Gregory F. Lawler and Vlada Limic
Publisher: 
Cambridge University Press
Publication Date: 
2010
Number of Pages: 
364
Format: 
Hardcover
Series: 
Cambridge Studies in Advanced Mathematics 123
Price: 
75.00
ISBN: 
9780521519182
Category: 
Textbook
[Reviewed by
Miklós Bóna
, on
09/19/2010
]

The title is misleading in two ways. First, there is nothing "introductory" about this book. It is a high-level reference book primarily intended for researchers. Anyone without at least an advanced graduate student's knowledge of the field will find the material difficult to read. Definitions that are below that level are not announced in the book. Second, the subject of the book is a special kind of random walk, namely the random walk corresponding to increment distributions with zero mean and finite variance.

That said, the authors make a serious effort to make the difficult material readable for the expert audience that will use the book. Sometimes they stop the course of formal proofs for a plain English discussion of ideas, or explain why a seemingly simpler approach would not work. This reviewer appreciated these parts, and would have liked to see even more of them.

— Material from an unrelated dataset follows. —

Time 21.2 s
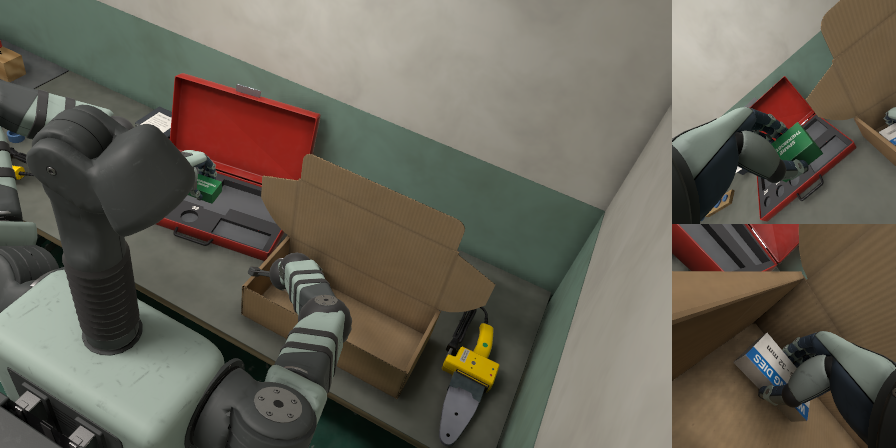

There are relatively few exercises, and none have their solutions included in the book, which is perhaps not surprising for a book intended as a reference material. See the table of contents for more details about what is in the book.


Miklós Bóna is Professor of Mathematics at the University of Florida.

Preface; 1. Introduction; 2. Local central limit theorem; 3. Approximation by Brownian motion; 4. Green's function; 5. One-dimensional walks; 6. Potential theory; 7. Dyadic coupling; 8. Additional topics on simple random walk; 9. Loop measures; 10. Intersection probabilities for random walks; 11. Loop-erased random walk; Appendix; Bibliography; Index of symbols; Index.